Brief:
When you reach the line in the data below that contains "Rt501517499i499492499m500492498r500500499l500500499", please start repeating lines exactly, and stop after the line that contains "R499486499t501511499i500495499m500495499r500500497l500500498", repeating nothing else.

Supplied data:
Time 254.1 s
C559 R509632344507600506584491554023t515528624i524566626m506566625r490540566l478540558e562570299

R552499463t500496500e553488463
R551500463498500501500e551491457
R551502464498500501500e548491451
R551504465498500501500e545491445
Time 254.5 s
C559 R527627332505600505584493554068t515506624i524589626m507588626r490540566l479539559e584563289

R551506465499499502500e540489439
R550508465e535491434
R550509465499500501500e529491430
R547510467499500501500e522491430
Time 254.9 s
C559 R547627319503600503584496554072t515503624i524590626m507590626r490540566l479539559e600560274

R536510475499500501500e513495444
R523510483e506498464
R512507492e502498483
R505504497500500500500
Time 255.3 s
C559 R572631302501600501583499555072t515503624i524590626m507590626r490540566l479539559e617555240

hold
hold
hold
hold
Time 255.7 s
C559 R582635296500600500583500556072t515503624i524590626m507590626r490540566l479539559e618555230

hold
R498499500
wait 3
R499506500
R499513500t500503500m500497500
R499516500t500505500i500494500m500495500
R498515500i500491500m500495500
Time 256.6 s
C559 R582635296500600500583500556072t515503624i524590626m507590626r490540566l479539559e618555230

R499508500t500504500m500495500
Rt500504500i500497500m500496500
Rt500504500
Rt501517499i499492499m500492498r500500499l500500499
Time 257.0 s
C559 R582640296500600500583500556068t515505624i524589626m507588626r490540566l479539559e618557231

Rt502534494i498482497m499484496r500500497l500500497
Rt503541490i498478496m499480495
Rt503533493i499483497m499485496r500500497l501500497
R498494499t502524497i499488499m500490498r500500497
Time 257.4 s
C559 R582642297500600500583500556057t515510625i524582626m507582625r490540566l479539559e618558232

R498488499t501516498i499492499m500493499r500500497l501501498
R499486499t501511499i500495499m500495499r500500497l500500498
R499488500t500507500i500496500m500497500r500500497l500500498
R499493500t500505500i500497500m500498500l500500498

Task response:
Rt501517499i499492499m500492498r500500499l500500499
Time 257.0 s
C559 R582640296500600500583500556068t515505624i524589626m507588626r490540566l479539559e618557231

Rt502534494i498482497m499484496r500500497l500500497
Rt503541490i498478496m499480495
Rt503533493i499483497m499485496r500500497l501500497
R498494499t502524497i499488499m500490498r500500497
Time 257.4 s
C559 R582642297500600500583500556057t515510625i524582626m507582625r490540566l479539559e618558232

R498488499t501516498i499492499m500493499r500500497l501501498
R499486499t501511499i500495499m500495499r500500497l500500498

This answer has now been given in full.